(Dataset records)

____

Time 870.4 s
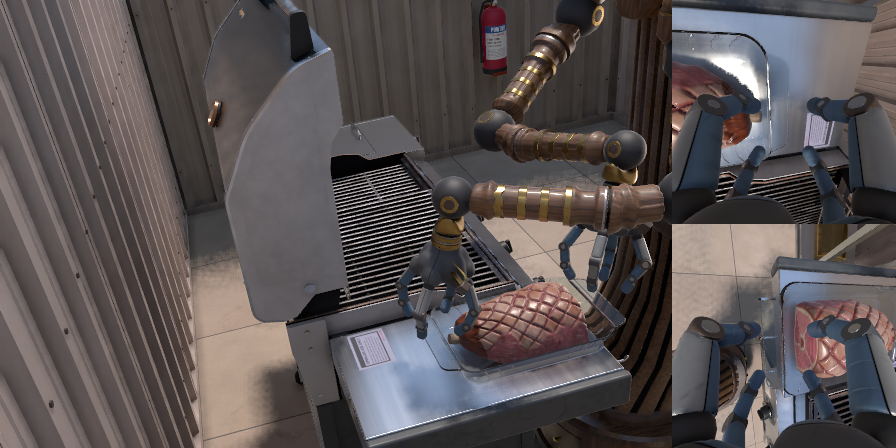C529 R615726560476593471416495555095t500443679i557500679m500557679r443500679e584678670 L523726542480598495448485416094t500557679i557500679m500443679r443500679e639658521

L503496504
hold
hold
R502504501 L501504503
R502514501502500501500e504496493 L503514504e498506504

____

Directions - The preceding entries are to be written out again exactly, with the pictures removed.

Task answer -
Time 870.4 s
C529 R615726560476593471416495555095t500443679i557500679m500557679r443500679e584678670 L523726542480598495448485416094t500557679i557500679m500443679r443500679e639658521

L503496504
hold
hold
R502504501 L501504503
R502514501502500501500e504496493 L503514504e498506504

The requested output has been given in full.